Wednesday, September 06, 2006

Condi takes historical analogies to an absurd level



Last week, top administration officials, including Bush, Cheney, and Rumsfeld, equated the war in Iraq with fighting Nazis in World War II. As part of this analogy, the Bush gang made its critics out to be Neville Chamberlain — as if troop redeployment in Iraq is the moral equivalent of appeasing Hitler.

As if that weren't quite offensive enough, Condoleezza Rice has upped the ante a bit, suggesting that opponents of the war are the moral equivalent of those who would tolerate slavery in 19th century America.

Secretary of State Rice compared the Iraq war with the American Civil War, telling a magazine that slavery might have lasted longer in this country if the North had decided to end the fight early.

"I'm sure there are people who thought it was a mistake to fight the Civil War to its end and to insist that the emancipation of slaves would hold," Rice said in the new issue of Essence magazine.

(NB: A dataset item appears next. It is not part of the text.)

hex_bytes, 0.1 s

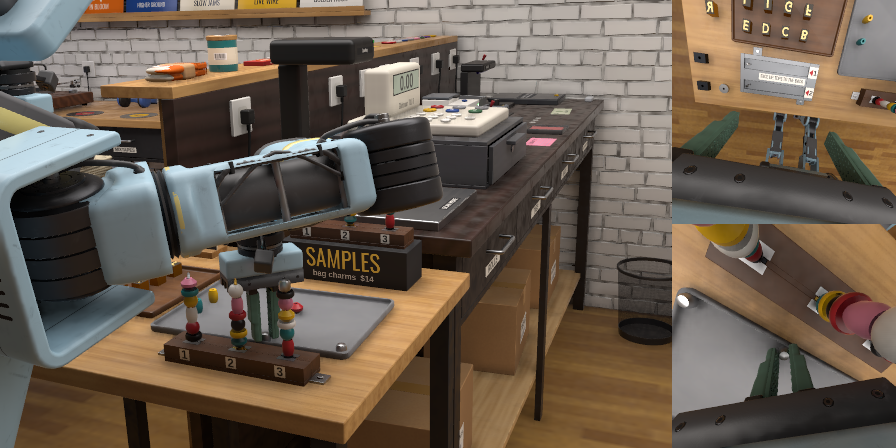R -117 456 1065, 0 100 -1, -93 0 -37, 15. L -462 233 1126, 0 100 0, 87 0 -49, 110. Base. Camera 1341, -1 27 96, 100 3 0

"I know there were people who said, 'Why don't we get out of this now, take a peace with the South, but leave the South with slaves?'" Rice said.

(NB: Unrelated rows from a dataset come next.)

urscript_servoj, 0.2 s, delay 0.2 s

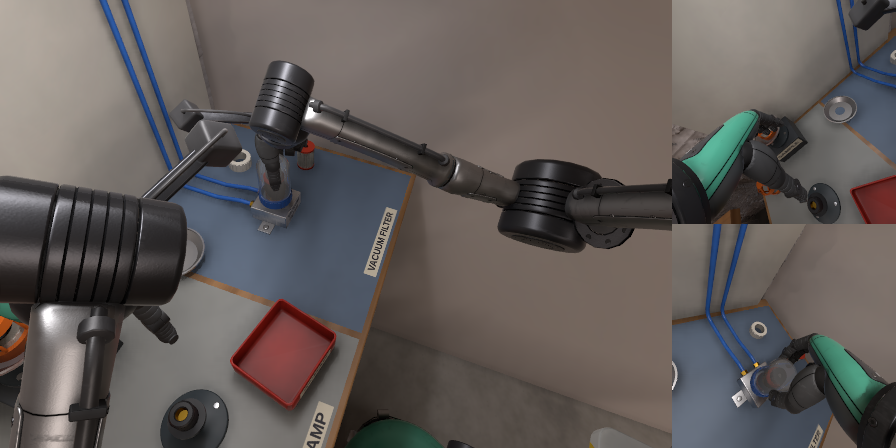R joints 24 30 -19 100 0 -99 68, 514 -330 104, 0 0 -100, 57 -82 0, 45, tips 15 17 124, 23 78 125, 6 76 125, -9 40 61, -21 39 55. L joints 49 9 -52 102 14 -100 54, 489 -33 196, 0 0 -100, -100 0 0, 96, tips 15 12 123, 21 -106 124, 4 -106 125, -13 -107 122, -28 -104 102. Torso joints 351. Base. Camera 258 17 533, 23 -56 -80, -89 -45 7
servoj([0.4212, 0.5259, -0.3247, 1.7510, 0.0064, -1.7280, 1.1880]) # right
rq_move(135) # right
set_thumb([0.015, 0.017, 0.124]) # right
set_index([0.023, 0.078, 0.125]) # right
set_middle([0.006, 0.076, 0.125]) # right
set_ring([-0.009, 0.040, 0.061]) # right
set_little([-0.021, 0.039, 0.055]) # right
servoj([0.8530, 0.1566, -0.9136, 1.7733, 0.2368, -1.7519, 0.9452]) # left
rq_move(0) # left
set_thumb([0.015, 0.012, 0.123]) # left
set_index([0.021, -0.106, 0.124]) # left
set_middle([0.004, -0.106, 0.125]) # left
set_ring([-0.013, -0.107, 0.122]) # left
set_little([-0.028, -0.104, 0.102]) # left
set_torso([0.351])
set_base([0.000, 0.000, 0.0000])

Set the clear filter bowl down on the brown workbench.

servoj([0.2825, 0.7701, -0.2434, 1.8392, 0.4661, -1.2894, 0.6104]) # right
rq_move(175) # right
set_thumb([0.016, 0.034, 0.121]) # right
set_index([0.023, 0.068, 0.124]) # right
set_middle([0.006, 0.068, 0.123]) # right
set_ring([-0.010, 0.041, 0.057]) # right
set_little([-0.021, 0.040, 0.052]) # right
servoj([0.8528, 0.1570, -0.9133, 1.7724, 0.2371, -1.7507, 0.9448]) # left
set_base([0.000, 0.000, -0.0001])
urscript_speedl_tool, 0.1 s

Now, I know that Rice, like much of today's Republican Party, is desperate. I realize that this appears to be a challenging campaign cycle for the GOP, and they're willing to engage in whatever demagoguery necessary to survive the next 10 weeks.

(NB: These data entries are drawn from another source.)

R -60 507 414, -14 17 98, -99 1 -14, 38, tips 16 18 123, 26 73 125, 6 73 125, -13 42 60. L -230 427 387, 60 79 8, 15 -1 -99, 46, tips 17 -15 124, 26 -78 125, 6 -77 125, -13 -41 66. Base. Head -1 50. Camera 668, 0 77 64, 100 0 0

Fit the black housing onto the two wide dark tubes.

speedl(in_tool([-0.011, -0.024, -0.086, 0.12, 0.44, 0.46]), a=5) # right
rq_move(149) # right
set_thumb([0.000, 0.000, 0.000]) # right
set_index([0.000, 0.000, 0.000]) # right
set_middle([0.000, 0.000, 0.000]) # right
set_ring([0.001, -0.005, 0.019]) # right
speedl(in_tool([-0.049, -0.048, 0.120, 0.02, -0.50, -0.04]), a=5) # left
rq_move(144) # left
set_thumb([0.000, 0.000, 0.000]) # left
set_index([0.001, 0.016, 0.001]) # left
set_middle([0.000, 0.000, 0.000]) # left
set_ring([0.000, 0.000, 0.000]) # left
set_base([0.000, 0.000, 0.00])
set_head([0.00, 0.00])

But to suggest, out loud, on the record, that critics of the war in Iraq are similar to those who would approve of slavery is perhaps the most breathtakingly stupid remark ever uttered by a Bush administration official. And given the competition, that's no easy feat.

Ironically, Rice was supposed to be the level-headed one. Just today, Eugene Robinson complemented the Secretary of State for her less-reckless language — while Bush, Cheney, and Rumsfeld were drawing on Nazi analogies, Rice also appeared before the American Legion convention and simply referred to the enemy in the war on terrorism as "violent extremists," which, as Robinson noted, "sounds so 2006."

But Rice's decision to use reasonable rhetoric apparently didn't last. Also note the choice of publications: Rice didn't use the Iraq opponents = slavery supporters argument on Meet the Press; she used it in an interview with Essence magazine, which has predominantly African-American readers. It's about as subtle as a sledgehammer — Rice was effectively telling black voters, "Democratic criticism of the war is analogous to opposition to the Civil War. Unless you like slavery, vote Republican."

Maybe Rice thought that Essence's circulation is small enough that these comments wouldn't cause a stir. Maybe she no longer cares. Either way, the Secretary of State needs to apologize for her inanity.